Achter hun raakte de Zwerver de rand van de oceaan. De gebogen maan-ruit ging opnieuw voor langs. De planeet zelf vertoonde weer het yin-yang-beeld, maar schijnbaar gekanteld — naar adem snakkend dacht Doc: Hé, daarmee is het begonnen. Het ding heeft één rotatie voltooid — het heeft een dag van zes uur. Toen rees er iets zwarts, rechthoekigs en met rafelige randen op, en sneed zijn uitzicht op de Zwerver af.
Het was het platform waar ze hun schotelforum hadden gehouden, op zijn kant gezet door de tweede van de grote krulgolven.
Toen hoorde hij het gebrul.
NA ZES UREN
De anderen waren weer gaan rennen en hij stampte achter ze aan. Vinnige naaldjes plaagden zijn hart.
Toen… wel, het was alsof in één verschrikkelijke, geen tijd vergende duik de Zwerver een half miljoen kilometer was versprongen en opeens boven de groep balanceerde, en de hele hemel bedekte op een smalle grijze band rond de horizon na.
Het was voldoende om hen op de plaats halt te laten houden, ondanks de bleke verschrikkingen met hun wrakhouten vuisten die op het strand lagen te brullen.

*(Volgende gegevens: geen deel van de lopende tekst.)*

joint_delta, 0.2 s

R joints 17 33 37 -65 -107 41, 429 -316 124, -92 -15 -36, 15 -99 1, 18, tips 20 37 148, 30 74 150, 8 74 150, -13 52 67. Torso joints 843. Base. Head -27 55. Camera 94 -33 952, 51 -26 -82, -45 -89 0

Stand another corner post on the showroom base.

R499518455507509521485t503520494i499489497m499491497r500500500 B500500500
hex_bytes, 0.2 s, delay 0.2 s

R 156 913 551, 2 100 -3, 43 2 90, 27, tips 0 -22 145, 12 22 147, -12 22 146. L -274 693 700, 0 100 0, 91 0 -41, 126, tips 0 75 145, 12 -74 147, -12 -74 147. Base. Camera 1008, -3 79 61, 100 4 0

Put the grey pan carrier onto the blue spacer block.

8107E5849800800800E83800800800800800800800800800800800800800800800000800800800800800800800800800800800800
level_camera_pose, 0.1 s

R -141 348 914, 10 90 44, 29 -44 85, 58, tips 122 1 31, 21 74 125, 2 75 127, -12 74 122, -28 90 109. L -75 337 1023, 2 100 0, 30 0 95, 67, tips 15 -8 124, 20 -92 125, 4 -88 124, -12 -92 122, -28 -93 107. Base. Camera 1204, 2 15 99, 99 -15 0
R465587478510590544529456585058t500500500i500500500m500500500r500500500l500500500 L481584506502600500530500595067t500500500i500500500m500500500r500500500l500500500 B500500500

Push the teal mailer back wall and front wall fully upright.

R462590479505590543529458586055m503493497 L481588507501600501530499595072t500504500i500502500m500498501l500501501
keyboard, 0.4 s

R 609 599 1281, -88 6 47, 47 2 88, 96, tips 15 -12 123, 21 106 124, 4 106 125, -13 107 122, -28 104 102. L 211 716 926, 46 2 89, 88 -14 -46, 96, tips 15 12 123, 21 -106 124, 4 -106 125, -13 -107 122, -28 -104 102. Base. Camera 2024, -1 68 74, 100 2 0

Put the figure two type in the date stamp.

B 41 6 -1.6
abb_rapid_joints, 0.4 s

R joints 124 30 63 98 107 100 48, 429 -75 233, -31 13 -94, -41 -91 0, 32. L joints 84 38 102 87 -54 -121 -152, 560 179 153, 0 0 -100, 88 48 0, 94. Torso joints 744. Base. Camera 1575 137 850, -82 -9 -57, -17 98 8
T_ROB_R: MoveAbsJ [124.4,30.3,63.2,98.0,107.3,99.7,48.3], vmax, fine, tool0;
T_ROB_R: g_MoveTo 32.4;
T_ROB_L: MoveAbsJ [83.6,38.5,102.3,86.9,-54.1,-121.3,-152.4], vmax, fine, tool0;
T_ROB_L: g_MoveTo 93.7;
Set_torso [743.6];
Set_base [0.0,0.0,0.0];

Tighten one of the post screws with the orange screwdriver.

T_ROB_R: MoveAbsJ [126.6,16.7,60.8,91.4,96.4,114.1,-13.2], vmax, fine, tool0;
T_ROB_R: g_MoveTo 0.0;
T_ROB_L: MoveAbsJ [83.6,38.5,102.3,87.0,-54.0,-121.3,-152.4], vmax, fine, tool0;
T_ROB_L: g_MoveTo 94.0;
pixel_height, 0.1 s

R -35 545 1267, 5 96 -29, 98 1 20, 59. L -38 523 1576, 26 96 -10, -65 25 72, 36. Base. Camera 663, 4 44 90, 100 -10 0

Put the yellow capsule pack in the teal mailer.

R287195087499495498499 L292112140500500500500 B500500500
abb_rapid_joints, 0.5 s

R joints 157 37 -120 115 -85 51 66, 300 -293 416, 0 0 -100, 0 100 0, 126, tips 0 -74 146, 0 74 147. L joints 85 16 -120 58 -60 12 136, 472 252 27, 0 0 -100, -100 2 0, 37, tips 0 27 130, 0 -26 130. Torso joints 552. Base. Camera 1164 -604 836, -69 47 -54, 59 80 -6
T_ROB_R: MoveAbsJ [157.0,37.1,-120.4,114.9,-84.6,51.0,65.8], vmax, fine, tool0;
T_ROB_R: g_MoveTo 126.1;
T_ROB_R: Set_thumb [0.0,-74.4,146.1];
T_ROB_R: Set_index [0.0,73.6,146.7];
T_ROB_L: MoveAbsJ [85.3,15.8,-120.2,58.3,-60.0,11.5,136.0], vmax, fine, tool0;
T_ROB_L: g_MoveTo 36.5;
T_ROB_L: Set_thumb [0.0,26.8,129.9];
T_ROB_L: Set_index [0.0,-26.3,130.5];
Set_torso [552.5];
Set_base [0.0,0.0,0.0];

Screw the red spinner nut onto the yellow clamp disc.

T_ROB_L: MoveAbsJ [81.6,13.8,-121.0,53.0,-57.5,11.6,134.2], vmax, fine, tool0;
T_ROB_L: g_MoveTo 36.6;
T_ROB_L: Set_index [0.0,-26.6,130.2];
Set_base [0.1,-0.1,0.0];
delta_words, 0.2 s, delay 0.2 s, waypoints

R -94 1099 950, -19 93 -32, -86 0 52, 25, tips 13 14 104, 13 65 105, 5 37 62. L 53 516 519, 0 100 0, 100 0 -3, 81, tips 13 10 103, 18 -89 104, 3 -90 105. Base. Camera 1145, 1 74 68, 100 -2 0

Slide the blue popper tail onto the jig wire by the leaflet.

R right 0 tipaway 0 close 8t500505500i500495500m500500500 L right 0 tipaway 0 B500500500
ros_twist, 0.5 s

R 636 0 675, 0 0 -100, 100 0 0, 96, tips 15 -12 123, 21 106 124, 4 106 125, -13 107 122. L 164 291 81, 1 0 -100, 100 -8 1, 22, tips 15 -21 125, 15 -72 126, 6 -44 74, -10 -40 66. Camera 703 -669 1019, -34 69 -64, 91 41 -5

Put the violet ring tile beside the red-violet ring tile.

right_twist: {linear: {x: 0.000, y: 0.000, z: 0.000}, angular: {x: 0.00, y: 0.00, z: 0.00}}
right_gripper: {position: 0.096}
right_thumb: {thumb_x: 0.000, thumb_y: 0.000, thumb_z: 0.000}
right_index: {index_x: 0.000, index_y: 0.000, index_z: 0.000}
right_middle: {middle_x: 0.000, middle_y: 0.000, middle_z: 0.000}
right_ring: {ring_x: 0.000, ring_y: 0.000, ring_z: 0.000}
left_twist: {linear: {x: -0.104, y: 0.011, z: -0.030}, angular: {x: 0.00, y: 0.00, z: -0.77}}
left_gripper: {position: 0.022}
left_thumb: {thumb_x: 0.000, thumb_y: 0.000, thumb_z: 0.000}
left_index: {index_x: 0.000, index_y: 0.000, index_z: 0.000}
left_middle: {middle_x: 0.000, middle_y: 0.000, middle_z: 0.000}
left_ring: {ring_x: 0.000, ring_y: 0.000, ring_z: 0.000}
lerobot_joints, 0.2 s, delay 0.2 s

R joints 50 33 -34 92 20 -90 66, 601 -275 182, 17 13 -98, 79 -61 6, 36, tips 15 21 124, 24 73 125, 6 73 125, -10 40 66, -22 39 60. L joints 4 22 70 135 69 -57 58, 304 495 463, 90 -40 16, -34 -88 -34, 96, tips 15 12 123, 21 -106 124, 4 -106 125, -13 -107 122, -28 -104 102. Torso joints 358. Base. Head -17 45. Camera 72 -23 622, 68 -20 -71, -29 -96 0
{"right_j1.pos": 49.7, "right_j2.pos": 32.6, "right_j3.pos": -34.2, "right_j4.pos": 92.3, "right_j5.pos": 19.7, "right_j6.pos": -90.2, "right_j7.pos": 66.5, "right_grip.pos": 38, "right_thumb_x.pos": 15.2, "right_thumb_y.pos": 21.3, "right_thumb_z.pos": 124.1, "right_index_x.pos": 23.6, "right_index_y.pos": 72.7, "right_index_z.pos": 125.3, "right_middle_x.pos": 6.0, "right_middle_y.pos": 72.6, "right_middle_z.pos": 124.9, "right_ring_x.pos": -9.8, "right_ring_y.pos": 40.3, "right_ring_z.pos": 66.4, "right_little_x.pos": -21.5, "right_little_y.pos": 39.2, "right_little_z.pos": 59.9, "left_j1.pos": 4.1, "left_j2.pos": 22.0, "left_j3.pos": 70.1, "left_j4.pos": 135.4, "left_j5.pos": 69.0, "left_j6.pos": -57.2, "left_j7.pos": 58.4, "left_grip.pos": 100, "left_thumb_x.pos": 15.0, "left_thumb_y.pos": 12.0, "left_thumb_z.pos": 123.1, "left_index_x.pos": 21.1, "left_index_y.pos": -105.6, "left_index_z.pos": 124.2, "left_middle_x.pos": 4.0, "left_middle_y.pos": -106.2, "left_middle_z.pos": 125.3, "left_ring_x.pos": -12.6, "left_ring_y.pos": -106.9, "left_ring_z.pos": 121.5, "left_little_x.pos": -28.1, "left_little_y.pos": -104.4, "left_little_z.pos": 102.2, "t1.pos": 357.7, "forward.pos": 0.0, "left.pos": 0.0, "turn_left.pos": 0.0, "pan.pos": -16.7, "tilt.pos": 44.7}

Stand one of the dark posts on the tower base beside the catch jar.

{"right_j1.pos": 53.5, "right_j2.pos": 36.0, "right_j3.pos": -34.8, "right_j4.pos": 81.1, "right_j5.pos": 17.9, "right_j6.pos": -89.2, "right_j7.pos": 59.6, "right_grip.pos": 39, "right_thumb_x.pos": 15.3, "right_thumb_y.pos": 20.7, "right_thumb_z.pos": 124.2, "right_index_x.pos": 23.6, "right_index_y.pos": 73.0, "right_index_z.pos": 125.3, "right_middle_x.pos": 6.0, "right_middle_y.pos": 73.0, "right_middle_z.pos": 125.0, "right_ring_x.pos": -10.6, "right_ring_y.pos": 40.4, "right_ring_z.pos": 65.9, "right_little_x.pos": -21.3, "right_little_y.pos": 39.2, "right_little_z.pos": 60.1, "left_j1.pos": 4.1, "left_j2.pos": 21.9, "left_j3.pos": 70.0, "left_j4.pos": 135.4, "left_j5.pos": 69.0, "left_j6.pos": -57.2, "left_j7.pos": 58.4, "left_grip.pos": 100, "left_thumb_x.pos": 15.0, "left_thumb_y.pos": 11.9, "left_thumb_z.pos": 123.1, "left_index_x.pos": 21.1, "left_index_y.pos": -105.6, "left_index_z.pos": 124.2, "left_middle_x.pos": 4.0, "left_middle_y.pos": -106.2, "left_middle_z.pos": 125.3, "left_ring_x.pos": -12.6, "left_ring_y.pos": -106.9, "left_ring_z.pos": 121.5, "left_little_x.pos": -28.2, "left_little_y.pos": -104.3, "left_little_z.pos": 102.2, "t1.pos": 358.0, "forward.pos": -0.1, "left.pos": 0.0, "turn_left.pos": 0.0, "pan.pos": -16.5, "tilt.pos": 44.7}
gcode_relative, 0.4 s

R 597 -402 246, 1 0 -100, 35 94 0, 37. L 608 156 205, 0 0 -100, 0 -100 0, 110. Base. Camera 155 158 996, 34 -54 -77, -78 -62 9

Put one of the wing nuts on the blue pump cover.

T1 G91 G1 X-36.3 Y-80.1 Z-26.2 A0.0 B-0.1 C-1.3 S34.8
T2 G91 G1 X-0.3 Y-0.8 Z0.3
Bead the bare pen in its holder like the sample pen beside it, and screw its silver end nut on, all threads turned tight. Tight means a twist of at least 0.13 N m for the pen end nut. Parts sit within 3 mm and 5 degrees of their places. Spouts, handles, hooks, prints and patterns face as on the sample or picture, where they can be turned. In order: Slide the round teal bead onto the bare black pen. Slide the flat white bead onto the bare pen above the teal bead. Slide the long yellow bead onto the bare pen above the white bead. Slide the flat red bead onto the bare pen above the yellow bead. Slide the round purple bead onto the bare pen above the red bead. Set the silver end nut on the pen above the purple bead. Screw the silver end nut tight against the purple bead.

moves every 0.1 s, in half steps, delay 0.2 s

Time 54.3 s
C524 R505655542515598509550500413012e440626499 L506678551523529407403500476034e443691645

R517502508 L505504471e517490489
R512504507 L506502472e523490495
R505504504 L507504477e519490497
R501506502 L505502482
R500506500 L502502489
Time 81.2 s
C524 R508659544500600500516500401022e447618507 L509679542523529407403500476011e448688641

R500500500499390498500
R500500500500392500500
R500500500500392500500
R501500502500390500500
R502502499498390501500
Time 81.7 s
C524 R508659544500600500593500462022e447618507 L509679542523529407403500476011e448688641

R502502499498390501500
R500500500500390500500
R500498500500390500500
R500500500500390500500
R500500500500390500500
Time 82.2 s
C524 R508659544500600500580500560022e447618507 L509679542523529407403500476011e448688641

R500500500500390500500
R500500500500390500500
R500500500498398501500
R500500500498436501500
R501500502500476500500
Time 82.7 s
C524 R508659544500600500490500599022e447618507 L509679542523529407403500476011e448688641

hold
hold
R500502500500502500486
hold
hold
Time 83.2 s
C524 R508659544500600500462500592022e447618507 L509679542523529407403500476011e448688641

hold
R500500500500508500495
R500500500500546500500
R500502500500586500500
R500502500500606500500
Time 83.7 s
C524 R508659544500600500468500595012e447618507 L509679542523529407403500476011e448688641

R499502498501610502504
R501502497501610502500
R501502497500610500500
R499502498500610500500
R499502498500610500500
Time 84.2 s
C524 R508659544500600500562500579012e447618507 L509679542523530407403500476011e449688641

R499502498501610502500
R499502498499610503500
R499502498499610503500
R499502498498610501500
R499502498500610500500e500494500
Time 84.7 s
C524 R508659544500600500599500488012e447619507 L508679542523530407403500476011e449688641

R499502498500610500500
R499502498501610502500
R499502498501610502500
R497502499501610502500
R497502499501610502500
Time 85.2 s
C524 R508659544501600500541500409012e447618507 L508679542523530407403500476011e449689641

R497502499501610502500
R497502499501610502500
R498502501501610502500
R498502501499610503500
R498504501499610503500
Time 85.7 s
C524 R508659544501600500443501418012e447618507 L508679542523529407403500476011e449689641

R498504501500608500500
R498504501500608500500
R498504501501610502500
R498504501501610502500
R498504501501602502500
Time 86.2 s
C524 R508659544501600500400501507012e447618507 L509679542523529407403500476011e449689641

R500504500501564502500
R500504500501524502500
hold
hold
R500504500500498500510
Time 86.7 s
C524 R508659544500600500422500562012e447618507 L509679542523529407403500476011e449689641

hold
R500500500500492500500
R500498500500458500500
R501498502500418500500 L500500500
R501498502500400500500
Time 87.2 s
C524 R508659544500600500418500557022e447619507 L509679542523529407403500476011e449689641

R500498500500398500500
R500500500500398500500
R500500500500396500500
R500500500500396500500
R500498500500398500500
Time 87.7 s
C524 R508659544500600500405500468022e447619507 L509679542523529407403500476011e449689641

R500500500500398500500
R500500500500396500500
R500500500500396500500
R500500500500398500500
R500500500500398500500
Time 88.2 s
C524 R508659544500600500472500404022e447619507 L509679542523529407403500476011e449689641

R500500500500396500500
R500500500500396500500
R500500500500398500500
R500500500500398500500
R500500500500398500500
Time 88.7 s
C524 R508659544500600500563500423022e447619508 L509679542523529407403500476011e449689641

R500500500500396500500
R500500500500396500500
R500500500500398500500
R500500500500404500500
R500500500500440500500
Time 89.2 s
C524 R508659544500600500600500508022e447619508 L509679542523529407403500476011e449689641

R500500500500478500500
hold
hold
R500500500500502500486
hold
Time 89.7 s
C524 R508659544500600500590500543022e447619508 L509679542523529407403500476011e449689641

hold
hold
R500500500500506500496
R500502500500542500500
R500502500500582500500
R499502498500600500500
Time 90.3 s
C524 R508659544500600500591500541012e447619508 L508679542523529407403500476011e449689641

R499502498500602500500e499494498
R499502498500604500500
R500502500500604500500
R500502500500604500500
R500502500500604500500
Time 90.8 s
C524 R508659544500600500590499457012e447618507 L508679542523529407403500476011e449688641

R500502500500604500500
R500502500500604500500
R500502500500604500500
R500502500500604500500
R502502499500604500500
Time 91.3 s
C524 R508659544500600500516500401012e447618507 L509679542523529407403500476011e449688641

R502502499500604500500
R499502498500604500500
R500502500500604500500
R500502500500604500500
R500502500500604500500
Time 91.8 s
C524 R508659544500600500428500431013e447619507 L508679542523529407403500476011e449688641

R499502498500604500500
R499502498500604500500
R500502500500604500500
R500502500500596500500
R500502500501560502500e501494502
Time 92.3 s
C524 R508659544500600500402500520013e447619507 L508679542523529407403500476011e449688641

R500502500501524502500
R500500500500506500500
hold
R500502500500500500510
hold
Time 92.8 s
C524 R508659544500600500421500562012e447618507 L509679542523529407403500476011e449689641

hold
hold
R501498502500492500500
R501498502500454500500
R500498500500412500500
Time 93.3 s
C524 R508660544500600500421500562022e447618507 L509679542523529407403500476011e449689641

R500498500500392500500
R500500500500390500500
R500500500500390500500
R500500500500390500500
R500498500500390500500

Hunter was de eerste die de afstanden en dimensies in de juiste proporties zag, en hij dacht: Jezus, het is gewoon (gewoon, nog wel) een vliegende schotel met een middellijn van vijftien tien meter, die door middel van antizwaartekracht vijf meter boven ons hangt en beschilderd is met een paars en gouden yin-yang-teken. Toen begon hij weer te rennen. De eerste en kleinste van de grote krulgolven bespetterde ze met schuim en bruiste kniehoog rond hen. Hoewel de meeste van hun geesten en zintuigen nog strak gevestigd waren op het ding boven hun hoofden reageerden hun lichamen op de aanval van het water. Ze grepen elkaar vast om steun te zoeken; handen klemden zich aan glibberige handen of natte heupen of doordrenkte jassen. Wanda ging kopje onder, en Wojtowicz dook haar achterna.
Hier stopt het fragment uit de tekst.